S: Okay. Thank you very much.

- A: When we use ASE to find the volume of one atom, how do we know that the volume is the shape of a cube and not a sphere? E.g. we find a=(4*V0)^1/3.

The shape of the fcc unit cell is cubic, so the volume is a^3 with each side a. An fcc unit cell contains 4 atoms. From VASP we got the volume V0 for one atom. Also compare with what you get from `grep volume OUTCAR`

and `grep volume vasprun.xml`

- S: For partial dos plot in p4vasp, what is the setting First band = 0, Last band = -1 ?

Maybe "-1" is a way to say "all" in p4vasp

- S: In p4vasp, where is my Fermi energy level?? Specially when I plot the band structure?? Is it at 0.0 shifted or the Fermi energy printed at the OUTCAR file?

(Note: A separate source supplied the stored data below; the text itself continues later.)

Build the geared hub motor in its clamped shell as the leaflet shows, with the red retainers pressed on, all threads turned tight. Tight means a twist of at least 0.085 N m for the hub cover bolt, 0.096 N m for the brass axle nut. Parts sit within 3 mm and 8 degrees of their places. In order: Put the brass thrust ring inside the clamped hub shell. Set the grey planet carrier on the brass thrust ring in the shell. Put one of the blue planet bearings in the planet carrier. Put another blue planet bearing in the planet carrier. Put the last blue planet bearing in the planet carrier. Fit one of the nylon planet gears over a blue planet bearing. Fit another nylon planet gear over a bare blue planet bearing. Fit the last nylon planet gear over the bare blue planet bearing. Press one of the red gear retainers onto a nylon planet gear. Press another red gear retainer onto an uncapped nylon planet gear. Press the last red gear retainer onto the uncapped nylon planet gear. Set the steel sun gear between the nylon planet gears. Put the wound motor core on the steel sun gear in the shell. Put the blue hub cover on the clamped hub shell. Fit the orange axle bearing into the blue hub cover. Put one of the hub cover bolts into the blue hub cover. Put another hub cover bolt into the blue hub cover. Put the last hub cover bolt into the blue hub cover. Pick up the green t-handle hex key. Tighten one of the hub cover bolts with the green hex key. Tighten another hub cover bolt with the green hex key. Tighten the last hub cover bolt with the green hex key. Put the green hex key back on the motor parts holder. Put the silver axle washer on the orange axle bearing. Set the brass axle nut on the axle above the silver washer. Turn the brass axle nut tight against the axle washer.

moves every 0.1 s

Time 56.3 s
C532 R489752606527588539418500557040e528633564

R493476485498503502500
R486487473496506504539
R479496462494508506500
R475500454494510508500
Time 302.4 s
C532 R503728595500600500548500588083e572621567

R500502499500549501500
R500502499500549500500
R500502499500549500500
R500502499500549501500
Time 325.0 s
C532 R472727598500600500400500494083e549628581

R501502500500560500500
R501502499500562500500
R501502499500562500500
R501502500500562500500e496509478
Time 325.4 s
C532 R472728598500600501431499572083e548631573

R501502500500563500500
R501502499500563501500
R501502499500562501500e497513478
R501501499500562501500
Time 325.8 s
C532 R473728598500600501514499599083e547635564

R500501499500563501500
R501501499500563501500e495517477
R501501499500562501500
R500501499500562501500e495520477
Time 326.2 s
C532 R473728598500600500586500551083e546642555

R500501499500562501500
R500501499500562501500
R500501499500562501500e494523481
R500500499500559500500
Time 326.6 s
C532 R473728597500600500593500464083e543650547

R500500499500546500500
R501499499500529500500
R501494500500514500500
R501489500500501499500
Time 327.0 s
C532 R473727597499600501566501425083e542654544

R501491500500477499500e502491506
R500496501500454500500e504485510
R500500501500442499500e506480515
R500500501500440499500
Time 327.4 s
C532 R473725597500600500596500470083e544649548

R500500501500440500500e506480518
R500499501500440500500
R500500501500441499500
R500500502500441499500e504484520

It's automatically set to 0.0 in p4vasp, but in the VASP output it's not set, so you would need to check its value

okay thank you.

- S: Then my band structure for Si says it is gapless / metalic. I expect at least a wrong band gap.

fcc Si is metallic, but cubic diamond Si has band gap.

okay thank you.

- S: Some points regarding the band structure plotting of Si. When I compare with the band structure given in VASP Wiki, qualitatively it matches with it but there are quantitative differences. (a) There are more bands in my plot. (b) The Fermi energy is wrong. I need to subtract the fermi energy of the SCF calculation to make it equivallent to the VASP Wiki example, but still the Fermi energy do not match. However I am using a lattice parameter 3.875 compared to 3.90 used in the Wiki.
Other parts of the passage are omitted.